Genentech, Inc, South San Francisco, CA.
Department of Hematology, Aalborg University Hospital, Aalborg, Denmark.
J Clin Oncol. 2024 Sep 1;42(25):2966-2977. doi: 10.1200/JCO.23.01978. Epub 2024 Jun 6.
Artificial intelligence can reduce the time used by physicians on radiological assessments. For F-fluorodeoxyglucose-avid lymphomas, obtaining complete metabolic response (CMR) by end of treatment is prognostic.

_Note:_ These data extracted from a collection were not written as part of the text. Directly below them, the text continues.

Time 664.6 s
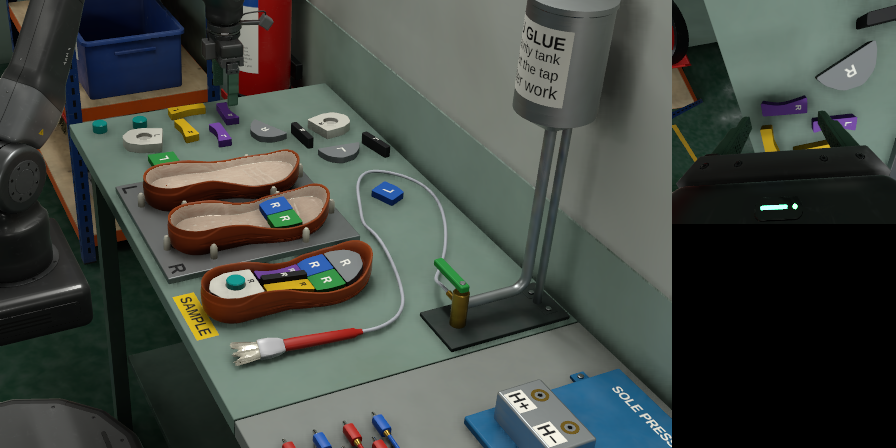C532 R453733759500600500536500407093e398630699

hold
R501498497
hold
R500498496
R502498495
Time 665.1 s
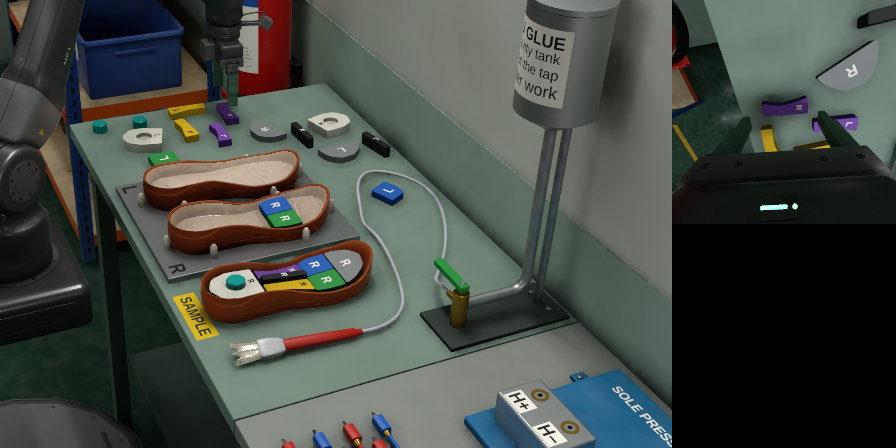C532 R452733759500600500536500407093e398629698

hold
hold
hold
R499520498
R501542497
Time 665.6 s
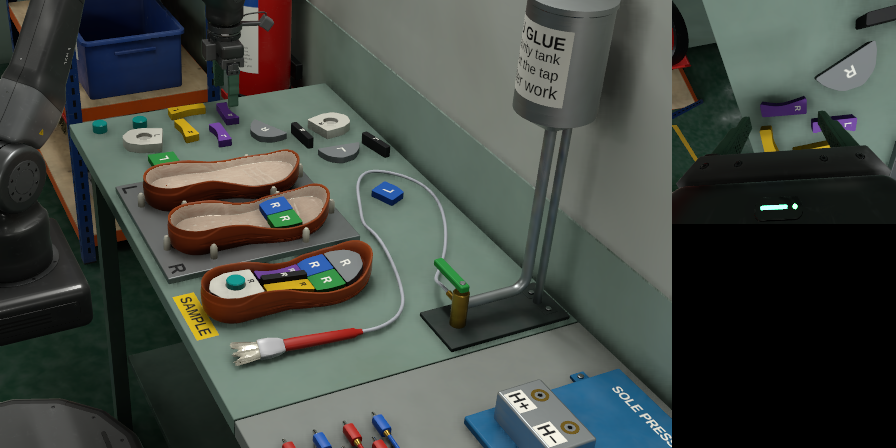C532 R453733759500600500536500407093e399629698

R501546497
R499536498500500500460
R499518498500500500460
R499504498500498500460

Here, we present a deep learning-based algorithm for fully automated treatment response assessments according to the Lugano 2014 classification. The proposed four-stage method, trained on a multicountry clinical trial (ClinicalTrials.gov identifier: NCT01287741) and tested in three independent multicenter and multicountry test sets on different non-Hodgkin lymphoma subtypes and different lines of treatment (ClinicalTrials.gov identifiers NCT02257567, NCT02500407; 20% holdout in ClinicalTrials.gov identifier NCT01287741), outputs the detected lesions at baseline and follow-up to enable focused radiologist review.

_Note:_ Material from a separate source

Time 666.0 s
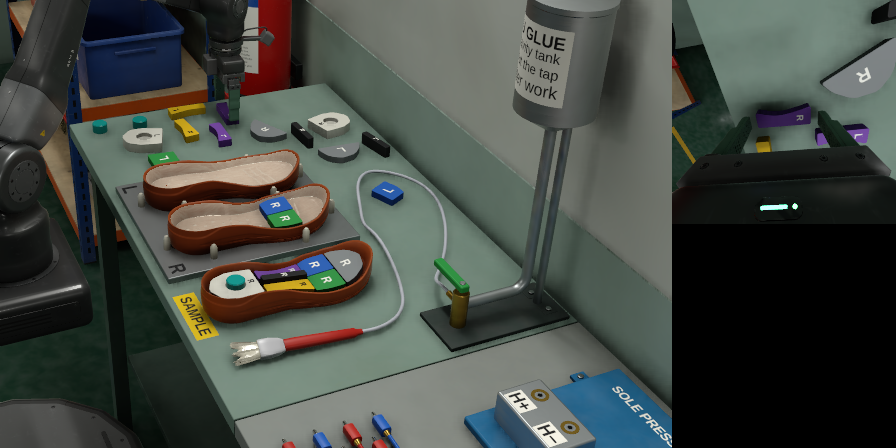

The method's response assessment achieved high agreement with the adjudicated radiologic responses (eg, agreement for overall response assessment of 93%, 87%, and 85% in ClinicalTrials.gov identifiers NCT01287741, NCT02500407, and NCT02257567, respectively) similar to inter-radiologist agreement and was strongly prognostic of outcomes with a trend toward higher accuracy for death risk than adjudicated radiologic responses (hazard ratio for end of treatment by-model CMR of 0.123, 0.054, and 0.205 in ClinicalTrials.gov identifiers NCT01287741, NCT02500407, and NCT02257567, compared with, respectively, 0.226, 0.292, and 0.272 for CMR by the adjudicated responses). Furthermore, a radiologist review of the algorithm's assessments was conducted. The radiologist median review time was 1.38 minutes/assessment, and no statistically significant differences were observed in the level of agreement of the radiologist with the model's response compared with the level of agreement of the radiologist with the adjudicated responses.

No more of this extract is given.